Non sempre troviamo tempo o disponibilità per orientarci nel grande oceano delle uscite discografiche degli ultimi anni, specie in ambito “Indie Rock” dove l’offerta talvolta risulta ben superiore alla domanda oltre che di qualità altalenante. Ebbene, questo articolo suddiviso in tre tranche è una cernita ragionata, una selezione degli album più meritevoli del primo trimestre 2018, che aiuterà l’ascoltatore curioso a fare la scelta giusta, o anche solo uno streaming a colpo sicuro. A domani per la seconda parte!

 

Anna Burch, “Quit The Curse”
Album d’esordio per la cantautrice di Detroit. Produzione scintillante di genere indie rock: in bella evidenza chitarre elettriche, testi acuti e diretti, melodie e parti vocali elegantemente graffiati, a raccontare storie dolci amare di crescita e amicizia. Con quel tocco ‘alternative’ anni Novanta che piace senza risultare troppo derivativo o di maniera. L’autrice è già un’artista matura e le canzoni sono lì a testimoniarlo.

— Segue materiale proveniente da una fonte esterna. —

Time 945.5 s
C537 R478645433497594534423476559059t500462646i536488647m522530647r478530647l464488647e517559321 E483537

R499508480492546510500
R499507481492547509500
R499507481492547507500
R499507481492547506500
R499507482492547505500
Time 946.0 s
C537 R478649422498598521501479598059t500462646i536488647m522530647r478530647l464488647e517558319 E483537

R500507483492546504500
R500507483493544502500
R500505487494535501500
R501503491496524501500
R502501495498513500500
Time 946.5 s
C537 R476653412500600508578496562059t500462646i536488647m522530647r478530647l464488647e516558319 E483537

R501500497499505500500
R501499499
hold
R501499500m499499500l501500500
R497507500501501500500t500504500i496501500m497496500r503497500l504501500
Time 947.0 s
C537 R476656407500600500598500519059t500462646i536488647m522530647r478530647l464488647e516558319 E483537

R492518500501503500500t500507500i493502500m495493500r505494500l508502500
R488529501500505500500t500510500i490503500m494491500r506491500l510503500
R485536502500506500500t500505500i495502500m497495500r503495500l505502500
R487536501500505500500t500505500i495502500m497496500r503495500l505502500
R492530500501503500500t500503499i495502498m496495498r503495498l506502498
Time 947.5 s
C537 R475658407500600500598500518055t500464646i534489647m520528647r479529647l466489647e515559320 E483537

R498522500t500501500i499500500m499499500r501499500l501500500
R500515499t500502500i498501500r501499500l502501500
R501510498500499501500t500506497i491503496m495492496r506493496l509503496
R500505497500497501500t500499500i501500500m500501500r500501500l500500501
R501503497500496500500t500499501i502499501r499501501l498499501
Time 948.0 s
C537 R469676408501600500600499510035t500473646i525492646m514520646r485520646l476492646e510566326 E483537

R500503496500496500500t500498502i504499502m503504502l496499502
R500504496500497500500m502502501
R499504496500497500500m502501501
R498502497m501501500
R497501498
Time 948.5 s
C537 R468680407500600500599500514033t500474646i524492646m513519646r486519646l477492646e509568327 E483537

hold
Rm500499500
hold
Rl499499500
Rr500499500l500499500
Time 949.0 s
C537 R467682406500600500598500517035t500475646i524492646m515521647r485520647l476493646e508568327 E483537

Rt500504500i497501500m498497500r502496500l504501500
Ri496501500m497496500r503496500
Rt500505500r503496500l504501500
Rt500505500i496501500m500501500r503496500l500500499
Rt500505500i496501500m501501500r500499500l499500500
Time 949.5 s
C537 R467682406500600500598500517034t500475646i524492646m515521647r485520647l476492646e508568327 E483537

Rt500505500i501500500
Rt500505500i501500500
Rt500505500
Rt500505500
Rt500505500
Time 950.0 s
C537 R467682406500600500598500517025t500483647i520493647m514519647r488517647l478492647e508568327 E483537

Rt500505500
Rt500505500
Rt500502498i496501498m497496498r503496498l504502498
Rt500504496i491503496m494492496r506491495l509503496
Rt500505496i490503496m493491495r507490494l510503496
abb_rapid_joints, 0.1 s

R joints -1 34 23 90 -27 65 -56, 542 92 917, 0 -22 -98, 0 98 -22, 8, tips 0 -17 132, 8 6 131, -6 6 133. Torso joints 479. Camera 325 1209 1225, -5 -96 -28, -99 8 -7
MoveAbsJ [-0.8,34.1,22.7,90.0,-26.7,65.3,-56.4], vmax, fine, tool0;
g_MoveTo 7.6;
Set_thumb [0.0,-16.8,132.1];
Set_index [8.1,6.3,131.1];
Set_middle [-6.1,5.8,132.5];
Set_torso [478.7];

Canzone:  “Tea-soaked Letter”       

Car Seat Headrest, “Twin Fantasy”
Will Toledo, deus ex machina del progetto, ha avuto un’idea stravagante: registrare nuovamente le canzoni di un suo album datato 2011 (pubblicato via Bandcamp e inciso in solitaria, con pochi mezzi e resa decisamente ‘lo-fi’) in uno studio professionale, con una band al gran completo. Così è rinato “Twin Fantasy”:  questo fratello ‘evoluto’ possiede senza dubbio la passione, l’eccitazione dell’originale, lo stesso senso di vulnerabilità nascosto dietro strati di alternative rock. Un lavoro ‘a tema’ su una storia d’amore adolescenziale per un ‘remake’ certamente più raffinato pur mantenendo l’urgenza espressiva.

Canzone:  “Beach Life-In-Death”      

Alela Diane “Cusp”
A cinque anni dal dolente “About Farewell” (ispirato a una rottura sentimentale) arriva “Cusp”, di segno opposto. Tra le righe ci sono tutte le emozioni scaturite dalla nascita della sua seconda figlia.
Un album di folk acustico centrato dunque sulla maternità: le canzoni sono più solide che mai, ricche di melodie luminose, strutture chiare ed emozioni profonde. Il pianoforte la fa da padrone rispetto ai lavori precedenti: ci si allontana dal delicato supporto chitarristico degli ultimi due album e la morbidezza meditativa che ne deriva ben si adatta ai temi affrontati.

Canzone: “Emigré”     

Courtney Marie Andrews, “May Your Knidness Remain”
Attraverso una miscela suadente di country classico, folk-rock e pop cantautorale intimista, l’artista americana esplora temi quotidiani e universali al tempo stesso, prendendo ispirazione dal clima socio-politico degli States di Donald Trump.  E tra tempeste di neve in provincia e desolate stazioni di servizio in città, scorrono personaggi autentici e quasi neorealisti. La strumentazione principale è offerta dalla chitarra acustica, alternata a chitarre elettriche, organo e sezione ritmica.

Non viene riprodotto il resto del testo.